Abstract

Rationale: Ivacaftor can greatly improve clinical outcomes in people with cystic fibrosis (CF) and has been shown to have in vitro antibacterial properties, yet the long-term microbiological outcomes of treatment are unknown.Objectives: To investigate changes in respiratory microbiology associated with long-term ivacaftor use.Methods: This was a retrospective cohort study using data from the UK CF Registry 2011-2016. Primary outcome was the annual prevalence ratios for key CF pathogens between ivacaftor users and their contemporaneous comparators. Multivariable log-binomial regression models were designed to adjust for confounders. Changes in Pseudomonas aeruginosa status were compared between groups using nonparametric maximum likelihood estimate for the purposes of Kaplan-Meier approximation.Results: Ivacaftor use was associated with early and sustained reduction in P. aeruginosa rates (2016 adjusted prevalence ratio, 0.68; 95% confidence interval, 0.58-0.79; P < 0.001) via a combination of increased clearance in those with infection (ivacaftor: 33/87 [37.9%] vs. nonivacaftor: 432/1,872 [22.8%]; P < 0.001) and reduced acquisition in those without infection (49/134 [36.6%] vs. 1,157/2,382 [48.6%]; P = 0.01).

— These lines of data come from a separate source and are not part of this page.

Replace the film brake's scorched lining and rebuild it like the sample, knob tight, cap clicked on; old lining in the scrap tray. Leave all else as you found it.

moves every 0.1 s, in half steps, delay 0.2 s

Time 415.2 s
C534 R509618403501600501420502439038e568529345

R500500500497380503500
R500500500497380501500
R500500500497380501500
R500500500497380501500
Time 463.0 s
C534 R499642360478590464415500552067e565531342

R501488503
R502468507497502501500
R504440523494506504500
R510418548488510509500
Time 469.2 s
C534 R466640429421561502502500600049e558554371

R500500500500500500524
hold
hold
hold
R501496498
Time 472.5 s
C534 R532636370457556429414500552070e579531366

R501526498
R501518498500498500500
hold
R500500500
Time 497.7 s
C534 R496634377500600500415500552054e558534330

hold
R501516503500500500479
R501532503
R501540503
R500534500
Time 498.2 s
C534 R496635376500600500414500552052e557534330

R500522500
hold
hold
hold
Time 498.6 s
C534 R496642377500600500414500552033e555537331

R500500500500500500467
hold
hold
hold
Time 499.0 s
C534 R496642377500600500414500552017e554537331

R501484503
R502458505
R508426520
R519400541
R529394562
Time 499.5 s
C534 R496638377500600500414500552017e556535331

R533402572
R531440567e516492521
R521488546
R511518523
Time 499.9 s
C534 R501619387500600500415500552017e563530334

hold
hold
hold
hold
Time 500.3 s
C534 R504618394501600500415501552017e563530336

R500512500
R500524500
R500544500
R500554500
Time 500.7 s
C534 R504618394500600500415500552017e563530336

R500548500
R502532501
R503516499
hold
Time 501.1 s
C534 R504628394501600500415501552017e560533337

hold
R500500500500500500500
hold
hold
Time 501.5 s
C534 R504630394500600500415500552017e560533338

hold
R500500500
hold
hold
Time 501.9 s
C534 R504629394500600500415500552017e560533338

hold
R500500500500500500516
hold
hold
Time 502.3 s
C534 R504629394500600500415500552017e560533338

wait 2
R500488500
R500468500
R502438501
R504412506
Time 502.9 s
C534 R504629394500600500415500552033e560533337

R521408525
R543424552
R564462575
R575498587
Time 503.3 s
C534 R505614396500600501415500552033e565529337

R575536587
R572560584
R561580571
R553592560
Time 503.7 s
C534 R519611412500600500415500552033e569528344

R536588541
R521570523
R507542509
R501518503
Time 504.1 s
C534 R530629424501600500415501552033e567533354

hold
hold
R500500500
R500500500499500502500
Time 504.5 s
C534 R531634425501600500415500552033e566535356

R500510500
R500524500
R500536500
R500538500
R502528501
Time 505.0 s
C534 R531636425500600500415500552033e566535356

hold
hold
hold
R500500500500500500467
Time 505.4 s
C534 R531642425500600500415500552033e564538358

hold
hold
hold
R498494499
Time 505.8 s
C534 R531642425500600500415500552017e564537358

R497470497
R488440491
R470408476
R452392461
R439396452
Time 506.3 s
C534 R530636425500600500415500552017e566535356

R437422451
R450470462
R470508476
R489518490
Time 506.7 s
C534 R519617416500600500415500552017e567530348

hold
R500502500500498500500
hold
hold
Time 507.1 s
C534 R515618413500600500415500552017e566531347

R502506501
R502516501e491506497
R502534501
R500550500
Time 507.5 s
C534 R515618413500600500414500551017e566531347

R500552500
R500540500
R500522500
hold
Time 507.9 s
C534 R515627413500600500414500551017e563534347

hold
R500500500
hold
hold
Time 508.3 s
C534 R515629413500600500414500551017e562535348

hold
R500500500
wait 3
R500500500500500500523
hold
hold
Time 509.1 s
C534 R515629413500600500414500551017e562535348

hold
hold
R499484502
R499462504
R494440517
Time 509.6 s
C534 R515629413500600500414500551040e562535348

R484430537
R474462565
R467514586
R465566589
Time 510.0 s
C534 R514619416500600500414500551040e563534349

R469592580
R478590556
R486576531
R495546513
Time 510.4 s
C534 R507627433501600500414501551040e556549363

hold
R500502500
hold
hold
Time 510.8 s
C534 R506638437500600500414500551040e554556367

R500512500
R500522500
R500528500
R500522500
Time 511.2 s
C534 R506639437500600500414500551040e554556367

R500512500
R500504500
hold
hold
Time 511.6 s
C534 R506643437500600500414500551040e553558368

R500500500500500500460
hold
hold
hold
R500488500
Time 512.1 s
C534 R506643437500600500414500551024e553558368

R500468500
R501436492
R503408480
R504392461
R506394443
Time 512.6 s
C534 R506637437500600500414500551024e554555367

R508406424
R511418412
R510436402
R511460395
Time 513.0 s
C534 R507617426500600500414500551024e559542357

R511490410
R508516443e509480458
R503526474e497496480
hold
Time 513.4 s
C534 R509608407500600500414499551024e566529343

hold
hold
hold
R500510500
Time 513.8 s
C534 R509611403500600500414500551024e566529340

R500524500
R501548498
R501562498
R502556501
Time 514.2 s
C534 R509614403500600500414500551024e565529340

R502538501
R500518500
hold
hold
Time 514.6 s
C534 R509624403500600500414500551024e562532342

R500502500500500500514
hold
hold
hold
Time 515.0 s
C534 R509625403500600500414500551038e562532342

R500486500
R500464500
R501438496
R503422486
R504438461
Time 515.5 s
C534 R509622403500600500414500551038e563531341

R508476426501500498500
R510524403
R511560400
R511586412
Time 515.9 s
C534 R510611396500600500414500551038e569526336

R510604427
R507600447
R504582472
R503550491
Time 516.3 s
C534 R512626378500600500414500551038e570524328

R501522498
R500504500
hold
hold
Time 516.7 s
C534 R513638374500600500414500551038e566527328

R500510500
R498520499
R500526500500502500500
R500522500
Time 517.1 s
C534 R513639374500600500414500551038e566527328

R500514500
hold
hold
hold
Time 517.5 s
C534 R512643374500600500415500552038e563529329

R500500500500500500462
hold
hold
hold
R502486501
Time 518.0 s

The improved prevalence of P. aeruginosa infection was independent of reduced sampling in the ivacaftor cohort. Ivacaftor was also associated with reduced prevalence of Staphylococcus aureus and Aspergillus spp. but not Burkholderia cepacia complex.Conclusions: In this study, long-term ivacaftor use was associated with reduced infection with important CF pathogens including P. aeruginosa. These findings have implications for antibiotic stewardship and the need for ongoing chronic antimicrobial therapy in this cohort.